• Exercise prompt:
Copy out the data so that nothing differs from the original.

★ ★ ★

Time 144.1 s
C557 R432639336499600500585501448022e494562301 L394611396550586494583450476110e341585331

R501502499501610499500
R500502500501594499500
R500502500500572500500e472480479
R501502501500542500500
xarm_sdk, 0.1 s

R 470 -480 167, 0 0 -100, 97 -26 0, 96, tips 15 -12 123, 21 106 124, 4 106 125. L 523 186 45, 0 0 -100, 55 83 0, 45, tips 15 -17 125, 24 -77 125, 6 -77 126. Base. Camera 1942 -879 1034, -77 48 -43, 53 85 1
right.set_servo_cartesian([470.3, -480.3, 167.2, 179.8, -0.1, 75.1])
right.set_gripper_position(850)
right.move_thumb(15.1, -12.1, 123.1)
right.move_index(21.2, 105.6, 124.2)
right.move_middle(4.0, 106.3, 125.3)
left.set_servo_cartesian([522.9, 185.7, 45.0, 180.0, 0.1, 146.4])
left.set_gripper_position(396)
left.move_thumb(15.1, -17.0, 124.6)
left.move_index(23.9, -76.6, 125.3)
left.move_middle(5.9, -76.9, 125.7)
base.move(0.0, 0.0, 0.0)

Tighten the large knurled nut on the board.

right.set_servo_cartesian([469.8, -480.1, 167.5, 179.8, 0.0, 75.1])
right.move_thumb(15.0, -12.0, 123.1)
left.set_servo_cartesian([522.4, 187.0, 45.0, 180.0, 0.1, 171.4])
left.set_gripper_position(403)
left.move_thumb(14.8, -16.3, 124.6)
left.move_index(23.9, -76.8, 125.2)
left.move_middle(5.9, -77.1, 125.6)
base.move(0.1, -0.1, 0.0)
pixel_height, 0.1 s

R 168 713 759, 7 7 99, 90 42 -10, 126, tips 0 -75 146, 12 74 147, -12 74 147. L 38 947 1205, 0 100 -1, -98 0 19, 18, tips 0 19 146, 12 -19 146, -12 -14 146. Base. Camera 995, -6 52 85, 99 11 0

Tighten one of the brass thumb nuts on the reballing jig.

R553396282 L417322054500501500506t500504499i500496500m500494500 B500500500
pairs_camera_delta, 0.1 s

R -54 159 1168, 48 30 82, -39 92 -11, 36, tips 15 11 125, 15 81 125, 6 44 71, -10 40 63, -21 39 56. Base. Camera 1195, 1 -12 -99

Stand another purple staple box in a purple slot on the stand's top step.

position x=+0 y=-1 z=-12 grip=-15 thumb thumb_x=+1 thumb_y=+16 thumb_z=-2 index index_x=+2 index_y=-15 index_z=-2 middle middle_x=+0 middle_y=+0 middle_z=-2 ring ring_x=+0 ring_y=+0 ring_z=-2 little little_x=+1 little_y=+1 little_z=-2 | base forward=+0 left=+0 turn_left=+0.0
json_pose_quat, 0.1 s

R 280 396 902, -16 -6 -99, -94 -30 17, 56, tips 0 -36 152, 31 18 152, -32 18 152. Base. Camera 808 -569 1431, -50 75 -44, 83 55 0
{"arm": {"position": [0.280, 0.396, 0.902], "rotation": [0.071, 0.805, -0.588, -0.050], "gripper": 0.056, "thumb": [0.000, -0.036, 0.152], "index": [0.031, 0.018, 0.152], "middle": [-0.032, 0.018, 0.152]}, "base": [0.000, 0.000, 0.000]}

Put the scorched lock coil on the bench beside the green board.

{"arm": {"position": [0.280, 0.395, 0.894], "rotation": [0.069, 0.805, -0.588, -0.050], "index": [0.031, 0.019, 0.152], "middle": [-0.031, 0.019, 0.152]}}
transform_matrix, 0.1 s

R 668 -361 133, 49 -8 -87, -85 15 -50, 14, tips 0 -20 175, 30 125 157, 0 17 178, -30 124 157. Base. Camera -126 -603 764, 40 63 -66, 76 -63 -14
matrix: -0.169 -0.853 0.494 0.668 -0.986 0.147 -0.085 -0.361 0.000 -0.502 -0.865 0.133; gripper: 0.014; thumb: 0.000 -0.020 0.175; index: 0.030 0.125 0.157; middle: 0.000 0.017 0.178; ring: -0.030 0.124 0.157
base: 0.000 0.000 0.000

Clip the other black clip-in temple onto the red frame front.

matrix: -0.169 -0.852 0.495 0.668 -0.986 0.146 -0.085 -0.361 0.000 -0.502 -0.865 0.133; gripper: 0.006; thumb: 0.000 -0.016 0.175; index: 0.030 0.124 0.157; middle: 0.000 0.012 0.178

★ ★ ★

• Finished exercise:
Time 144.1 s
C557 R432639336499600500585501448022e494562301 L394611396550586494583450476110e341585331

R501502499501610499500
R500502500501594499500
R500502500500572500500e472480479
R501502501500542500500
xarm_sdk, 0.1 s

R 470 -480 167, 0 0 -100, 97 -26 0, 96, tips 15 -12 123, 21 106 124, 4 106 125. L 523 186 45, 0 0 -100, 55 83 0, 45, tips 15 -17 125, 24 -77 125, 6 -77 126. Base. Camera 1942 -879 1034, -77 48 -43, 53 85 1
right.set_servo_cartesian([470.3, -480.3, 167.2, 179.8, -0.1, 75.1])
right.set_gripper_position(850)
right.move_thumb(15.1, -12.1, 123.1)
right.move_index(21.2, 105.6, 124.2)
right.move_middle(4.0, 106.3, 125.3)
left.set_servo_cartesian([522.9, 185.7, 45.0, 180.0, 0.1, 146.4])
left.set_gripper_position(396)
left.move_thumb(15.1, -17.0, 124.6)
left.move_index(23.9, -76.6, 125.3)
left.move_middle(5.9, -76.9, 125.7)
base.move(0.0, 0.0, 0.0)

Tighten the large knurled nut on the board.

right.set_servo_cartesian([469.8, -480.1, 167.5, 179.8, 0.0, 75.1])
right.move_thumb(15.0, -12.0, 123.1)
left.set_servo_cartesian([522.4, 187.0, 45.0, 180.0, 0.1, 171.4])
left.set_gripper_position(403)
left.move_thumb(14.8, -16.3, 124.6)
left.move_index(23.9, -76.8, 125.2)
left.move_middle(5.9, -77.1, 125.6)
base.move(0.1, -0.1, 0.0)
pixel_height, 0.1 s

R 168 713 759, 7 7 99, 90 42 -10, 126, tips 0 -75 146, 12 74 147, -12 74 147. L 38 947 1205, 0 100 -1, -98 0 19, 18, tips 0 19 146, 12 -19 146, -12 -14 146. Base. Camera 995, -6 52 85, 99 11 0

Tighten one of the brass thumb nuts on the reballing jig.

R553396282 L417322054500501500506t500504499i500496500m500494500 B500500500
pairs_camera_delta, 0.1 s

R -54 159 1168, 48 30 82, -39 92 -11, 36, tips 15 11 125, 15 81 125, 6 44 71, -10 40 63, -21 39 56. Base. Camera 1195, 1 -12 -99

Stand another purple staple box in a purple slot on the stand's top step.

position x=+0 y=-1 z=-12 grip=-15 thumb thumb_x=+1 thumb_y=+16 thumb_z=-2 index index_x=+2 index_y=-15 index_z=-2 middle middle_x=+0 middle_y=+0 middle_z=-2 ring ring_x=+0 ring_y=+0 ring_z=-2 little little_x=+1 little_y=+1 little_z=-2 | base forward=+0 left=+0 turn_left=+0.0
json_pose_quat, 0.1 s

R 280 396 902, -16 -6 -99, -94 -30 17, 56, tips 0 -36 152, 31 18 152, -32 18 152. Base. Camera 808 -569 1431, -50 75 -44, 83 55 0
{"arm": {"position": [0.280, 0.396, 0.902], "rotation": [0.071, 0.805, -0.588, -0.050], "gripper": 0.056, "thumb": [0.000, -0.036, 0.152], "index": [0.031, 0.018, 0.152], "middle": [-0.032, 0.018, 0.152]}, "base": [0.000, 0.000, 0.000]}

Put the scorched lock coil on the bench beside the green board.

{"arm": {"position": [0.280, 0.395, 0.894], "rotation": [0.069, 0.805, -0.588, -0.050], "index": [0.031, 0.019, 0.152], "middle": [-0.031, 0.019, 0.152]}}
transform_matrix, 0.1 s

R 668 -361 133, 49 -8 -87, -85 15 -50, 14, tips 0 -20 175, 30 125 157, 0 17 178, -30 124 157. Base. Camera -126 -603 764, 40 63 -66, 76 -63 -14
matrix: -0.169 -0.853 0.494 0.668 -0.986 0.147 -0.085 -0.361 0.000 -0.502 -0.865 0.133; gripper: 0.014; thumb: 0.000 -0.020 0.175; index: 0.030 0.125 0.157; middle: 0.000 0.017 0.178; ring: -0.030 0.124 0.157
base: 0.000 0.000 0.000

Clip the other black clip-in temple onto the red frame front.

matrix: -0.169 -0.852 0.495 0.668 -0.986 0.146 -0.085 -0.361 0.000 -0.502 -0.865 0.133; gripper: 0.006; thumb: 0.000 -0.016 0.175; index: 0.030 0.124 0.157; middle: 0.000 0.012 0.178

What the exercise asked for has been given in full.